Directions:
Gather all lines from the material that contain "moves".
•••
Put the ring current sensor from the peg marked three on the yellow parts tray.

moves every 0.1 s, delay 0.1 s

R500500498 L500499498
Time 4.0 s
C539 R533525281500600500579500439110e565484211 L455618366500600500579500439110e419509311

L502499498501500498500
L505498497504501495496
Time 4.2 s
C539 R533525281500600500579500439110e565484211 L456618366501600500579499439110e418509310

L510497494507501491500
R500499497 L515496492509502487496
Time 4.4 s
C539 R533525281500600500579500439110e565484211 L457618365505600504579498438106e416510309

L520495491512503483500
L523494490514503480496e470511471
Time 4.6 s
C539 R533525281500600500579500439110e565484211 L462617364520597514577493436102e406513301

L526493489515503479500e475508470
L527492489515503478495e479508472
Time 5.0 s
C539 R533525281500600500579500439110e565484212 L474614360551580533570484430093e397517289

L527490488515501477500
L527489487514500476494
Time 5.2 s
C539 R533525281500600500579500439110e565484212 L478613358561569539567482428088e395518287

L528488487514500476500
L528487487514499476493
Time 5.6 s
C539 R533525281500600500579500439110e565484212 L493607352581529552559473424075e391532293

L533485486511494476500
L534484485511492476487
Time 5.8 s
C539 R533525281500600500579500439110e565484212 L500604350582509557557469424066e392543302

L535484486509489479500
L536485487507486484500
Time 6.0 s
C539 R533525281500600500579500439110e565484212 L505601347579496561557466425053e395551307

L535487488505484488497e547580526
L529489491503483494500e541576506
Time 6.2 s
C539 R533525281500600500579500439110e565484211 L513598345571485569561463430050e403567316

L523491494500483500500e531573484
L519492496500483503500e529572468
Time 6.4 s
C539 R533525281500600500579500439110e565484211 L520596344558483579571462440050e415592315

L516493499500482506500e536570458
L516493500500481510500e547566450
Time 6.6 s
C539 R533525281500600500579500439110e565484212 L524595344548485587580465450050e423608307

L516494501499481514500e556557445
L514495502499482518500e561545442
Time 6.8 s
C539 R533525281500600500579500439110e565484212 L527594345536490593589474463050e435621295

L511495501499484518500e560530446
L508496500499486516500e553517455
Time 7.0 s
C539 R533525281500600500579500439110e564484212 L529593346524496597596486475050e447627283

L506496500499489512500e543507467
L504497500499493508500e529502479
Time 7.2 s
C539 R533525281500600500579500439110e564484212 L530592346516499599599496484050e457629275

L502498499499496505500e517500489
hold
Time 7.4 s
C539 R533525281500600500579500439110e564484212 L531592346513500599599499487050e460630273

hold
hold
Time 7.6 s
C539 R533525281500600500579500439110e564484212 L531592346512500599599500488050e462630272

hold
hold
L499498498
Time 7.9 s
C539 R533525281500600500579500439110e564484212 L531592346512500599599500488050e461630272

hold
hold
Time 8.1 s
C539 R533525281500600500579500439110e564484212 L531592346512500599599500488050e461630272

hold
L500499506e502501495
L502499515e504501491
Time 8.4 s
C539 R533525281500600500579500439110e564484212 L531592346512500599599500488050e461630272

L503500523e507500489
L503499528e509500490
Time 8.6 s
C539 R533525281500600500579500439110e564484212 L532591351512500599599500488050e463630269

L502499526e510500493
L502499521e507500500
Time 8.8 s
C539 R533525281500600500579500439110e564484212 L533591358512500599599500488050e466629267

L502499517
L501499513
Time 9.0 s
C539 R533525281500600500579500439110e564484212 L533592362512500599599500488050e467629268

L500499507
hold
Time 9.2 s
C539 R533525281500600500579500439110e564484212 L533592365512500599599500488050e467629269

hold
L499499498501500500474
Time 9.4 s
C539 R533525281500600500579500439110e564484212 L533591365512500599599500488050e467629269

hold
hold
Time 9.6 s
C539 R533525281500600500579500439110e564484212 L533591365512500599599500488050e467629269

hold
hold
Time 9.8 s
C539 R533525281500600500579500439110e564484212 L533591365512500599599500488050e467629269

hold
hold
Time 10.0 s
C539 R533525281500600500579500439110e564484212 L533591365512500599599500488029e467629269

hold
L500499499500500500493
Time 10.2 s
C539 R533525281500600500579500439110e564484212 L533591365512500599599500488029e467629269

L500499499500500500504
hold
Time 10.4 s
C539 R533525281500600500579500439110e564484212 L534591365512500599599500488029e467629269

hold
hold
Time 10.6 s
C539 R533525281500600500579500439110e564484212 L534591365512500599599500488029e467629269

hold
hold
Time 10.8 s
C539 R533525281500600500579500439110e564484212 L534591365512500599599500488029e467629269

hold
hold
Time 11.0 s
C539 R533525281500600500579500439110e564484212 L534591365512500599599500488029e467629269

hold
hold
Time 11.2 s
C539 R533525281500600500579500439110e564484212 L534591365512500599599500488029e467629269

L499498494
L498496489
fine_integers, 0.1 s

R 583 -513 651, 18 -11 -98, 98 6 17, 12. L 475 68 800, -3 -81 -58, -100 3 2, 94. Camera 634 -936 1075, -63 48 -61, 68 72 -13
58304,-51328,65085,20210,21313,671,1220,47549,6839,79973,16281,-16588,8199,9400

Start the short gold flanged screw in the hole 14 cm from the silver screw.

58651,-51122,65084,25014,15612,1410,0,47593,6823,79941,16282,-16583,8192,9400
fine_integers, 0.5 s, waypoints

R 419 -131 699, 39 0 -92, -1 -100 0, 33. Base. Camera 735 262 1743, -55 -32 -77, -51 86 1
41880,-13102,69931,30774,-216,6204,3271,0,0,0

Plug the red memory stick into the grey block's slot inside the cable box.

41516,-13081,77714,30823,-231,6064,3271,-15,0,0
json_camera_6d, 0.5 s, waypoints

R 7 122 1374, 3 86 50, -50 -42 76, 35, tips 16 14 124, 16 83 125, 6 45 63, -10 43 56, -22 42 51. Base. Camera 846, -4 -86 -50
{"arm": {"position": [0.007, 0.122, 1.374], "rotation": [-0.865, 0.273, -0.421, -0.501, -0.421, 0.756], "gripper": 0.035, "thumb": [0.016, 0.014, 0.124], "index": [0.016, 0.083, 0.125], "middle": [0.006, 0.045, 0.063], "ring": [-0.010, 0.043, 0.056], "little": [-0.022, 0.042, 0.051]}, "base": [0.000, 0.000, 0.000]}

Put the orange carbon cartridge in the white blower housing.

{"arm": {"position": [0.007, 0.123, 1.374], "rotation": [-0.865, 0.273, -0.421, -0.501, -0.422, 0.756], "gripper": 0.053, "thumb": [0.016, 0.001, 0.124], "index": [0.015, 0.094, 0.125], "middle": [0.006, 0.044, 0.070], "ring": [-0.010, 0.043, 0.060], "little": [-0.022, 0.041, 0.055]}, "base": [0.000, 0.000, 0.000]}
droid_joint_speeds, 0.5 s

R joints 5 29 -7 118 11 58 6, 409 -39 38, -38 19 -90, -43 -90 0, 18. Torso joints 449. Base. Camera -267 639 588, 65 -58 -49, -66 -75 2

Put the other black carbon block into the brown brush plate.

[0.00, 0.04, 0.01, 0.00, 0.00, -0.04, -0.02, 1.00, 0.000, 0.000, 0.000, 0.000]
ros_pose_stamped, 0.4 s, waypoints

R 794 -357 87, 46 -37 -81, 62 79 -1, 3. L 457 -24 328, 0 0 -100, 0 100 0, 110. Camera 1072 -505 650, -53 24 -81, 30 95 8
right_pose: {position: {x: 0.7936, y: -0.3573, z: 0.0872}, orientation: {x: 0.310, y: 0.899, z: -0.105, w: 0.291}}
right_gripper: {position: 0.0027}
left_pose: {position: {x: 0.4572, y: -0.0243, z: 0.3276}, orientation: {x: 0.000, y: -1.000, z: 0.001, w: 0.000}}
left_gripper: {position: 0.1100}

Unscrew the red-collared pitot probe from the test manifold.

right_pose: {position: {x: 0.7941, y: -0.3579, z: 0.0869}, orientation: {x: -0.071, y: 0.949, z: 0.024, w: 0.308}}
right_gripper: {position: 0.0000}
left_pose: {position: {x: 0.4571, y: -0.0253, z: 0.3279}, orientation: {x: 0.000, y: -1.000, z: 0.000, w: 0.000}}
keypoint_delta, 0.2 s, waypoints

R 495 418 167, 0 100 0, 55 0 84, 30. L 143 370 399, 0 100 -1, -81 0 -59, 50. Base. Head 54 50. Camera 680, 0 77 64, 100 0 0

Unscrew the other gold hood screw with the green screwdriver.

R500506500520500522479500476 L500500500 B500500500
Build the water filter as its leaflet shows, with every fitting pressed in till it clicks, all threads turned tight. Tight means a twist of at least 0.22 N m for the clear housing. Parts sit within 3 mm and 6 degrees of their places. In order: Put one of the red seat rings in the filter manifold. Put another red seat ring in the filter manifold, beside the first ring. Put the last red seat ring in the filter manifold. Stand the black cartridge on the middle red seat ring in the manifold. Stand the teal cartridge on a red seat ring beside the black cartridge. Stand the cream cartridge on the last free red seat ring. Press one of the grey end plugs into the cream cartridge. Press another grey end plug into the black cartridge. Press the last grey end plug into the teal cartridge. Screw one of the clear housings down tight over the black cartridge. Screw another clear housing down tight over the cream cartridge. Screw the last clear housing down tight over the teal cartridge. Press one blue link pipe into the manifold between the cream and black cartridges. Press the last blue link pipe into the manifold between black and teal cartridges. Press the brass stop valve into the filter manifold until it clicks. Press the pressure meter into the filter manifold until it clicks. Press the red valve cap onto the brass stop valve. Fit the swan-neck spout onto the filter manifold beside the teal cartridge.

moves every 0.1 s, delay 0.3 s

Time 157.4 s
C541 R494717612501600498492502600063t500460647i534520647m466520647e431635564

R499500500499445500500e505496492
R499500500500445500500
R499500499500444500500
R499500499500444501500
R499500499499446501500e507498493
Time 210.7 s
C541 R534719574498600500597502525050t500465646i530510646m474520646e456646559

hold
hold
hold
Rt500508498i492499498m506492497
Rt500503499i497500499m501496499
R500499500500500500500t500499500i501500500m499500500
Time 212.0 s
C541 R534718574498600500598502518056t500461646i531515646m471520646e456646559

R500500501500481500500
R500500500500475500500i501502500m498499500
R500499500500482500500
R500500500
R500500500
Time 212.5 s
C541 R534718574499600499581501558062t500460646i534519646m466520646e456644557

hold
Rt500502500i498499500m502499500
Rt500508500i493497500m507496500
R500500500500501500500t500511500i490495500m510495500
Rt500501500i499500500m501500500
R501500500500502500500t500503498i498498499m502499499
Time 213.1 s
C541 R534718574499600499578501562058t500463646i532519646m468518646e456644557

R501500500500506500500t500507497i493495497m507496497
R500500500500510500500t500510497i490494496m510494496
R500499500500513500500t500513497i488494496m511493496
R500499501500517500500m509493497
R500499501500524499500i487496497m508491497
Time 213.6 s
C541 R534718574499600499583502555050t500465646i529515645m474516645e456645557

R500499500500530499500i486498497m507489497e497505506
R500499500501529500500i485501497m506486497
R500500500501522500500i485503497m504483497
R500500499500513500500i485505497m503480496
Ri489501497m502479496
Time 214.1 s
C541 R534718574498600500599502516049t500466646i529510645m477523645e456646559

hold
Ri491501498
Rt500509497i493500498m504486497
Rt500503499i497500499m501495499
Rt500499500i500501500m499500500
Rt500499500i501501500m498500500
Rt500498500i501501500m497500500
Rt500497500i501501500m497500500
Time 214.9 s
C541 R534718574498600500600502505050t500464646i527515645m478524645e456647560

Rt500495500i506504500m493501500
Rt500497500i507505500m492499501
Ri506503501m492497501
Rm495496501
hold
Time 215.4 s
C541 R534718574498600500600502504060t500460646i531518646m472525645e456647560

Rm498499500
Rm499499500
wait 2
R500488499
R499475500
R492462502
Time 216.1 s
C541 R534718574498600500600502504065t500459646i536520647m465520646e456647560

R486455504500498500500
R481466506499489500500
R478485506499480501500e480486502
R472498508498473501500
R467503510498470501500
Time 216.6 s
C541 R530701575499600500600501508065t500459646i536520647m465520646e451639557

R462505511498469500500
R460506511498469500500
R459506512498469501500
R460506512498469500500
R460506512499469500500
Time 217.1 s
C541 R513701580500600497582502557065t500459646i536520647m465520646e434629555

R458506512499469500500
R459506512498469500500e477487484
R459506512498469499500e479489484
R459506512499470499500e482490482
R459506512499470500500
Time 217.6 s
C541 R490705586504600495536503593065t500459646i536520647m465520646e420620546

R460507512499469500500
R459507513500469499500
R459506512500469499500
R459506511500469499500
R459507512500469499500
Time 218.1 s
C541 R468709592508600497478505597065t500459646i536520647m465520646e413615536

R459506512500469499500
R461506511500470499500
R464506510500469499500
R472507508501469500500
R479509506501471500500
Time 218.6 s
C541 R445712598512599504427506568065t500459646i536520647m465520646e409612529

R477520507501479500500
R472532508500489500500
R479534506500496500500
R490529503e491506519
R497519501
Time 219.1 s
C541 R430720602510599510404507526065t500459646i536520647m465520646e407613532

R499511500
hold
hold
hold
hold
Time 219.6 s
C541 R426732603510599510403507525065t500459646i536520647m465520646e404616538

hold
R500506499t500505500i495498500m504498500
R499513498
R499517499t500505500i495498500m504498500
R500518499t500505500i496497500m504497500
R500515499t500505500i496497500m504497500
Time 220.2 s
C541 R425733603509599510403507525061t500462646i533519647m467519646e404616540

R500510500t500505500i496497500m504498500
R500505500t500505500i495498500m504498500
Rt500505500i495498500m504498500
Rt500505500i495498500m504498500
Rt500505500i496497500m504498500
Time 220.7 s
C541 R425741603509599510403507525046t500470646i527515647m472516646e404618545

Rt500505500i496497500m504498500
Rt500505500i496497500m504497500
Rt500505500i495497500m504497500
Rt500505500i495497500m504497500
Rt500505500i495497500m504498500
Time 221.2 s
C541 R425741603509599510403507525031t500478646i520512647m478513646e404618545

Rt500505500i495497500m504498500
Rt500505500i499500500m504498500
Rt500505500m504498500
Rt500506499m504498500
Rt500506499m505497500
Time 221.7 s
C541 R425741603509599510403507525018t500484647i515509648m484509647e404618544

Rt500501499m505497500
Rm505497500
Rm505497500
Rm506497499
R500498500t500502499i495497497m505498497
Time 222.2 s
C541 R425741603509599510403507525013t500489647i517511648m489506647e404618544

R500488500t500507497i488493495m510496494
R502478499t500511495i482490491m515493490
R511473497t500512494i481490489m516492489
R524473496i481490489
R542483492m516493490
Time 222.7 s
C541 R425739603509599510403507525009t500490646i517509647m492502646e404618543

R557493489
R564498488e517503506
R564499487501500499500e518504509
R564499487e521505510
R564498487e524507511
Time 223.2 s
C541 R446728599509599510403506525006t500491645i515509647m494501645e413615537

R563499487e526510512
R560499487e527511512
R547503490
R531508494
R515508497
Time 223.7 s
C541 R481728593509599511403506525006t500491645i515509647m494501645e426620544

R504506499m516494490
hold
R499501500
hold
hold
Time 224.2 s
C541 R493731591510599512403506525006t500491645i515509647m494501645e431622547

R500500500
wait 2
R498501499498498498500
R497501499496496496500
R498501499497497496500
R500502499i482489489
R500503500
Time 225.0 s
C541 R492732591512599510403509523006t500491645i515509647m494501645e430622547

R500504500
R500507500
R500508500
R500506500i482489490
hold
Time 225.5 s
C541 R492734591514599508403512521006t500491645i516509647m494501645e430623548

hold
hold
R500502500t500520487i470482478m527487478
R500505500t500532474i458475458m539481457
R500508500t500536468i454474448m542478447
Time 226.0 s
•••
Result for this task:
moves every 0.1 s, delay 0.1 s
moves every 0.1 s, delay 0.3 s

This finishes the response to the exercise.